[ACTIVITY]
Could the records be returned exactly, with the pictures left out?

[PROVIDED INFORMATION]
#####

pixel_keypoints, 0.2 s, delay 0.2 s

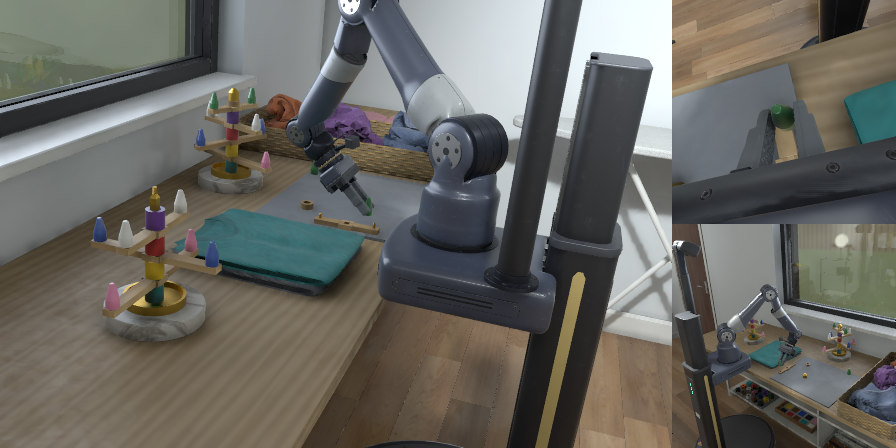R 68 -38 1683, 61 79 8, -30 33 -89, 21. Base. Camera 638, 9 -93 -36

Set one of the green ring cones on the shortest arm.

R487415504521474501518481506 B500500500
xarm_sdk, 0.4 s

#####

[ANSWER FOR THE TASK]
pixel_keypoints, 0.2 s, delay 0.2 s

R 68 -38 1683, 61 79 8, -30 33 -89, 21. Base. Camera 638, 9 -93 -36

Set one of the green ring cones on the shortest arm.

R487415504521474501518481506 B500500500
xarm_sdk, 0.4 s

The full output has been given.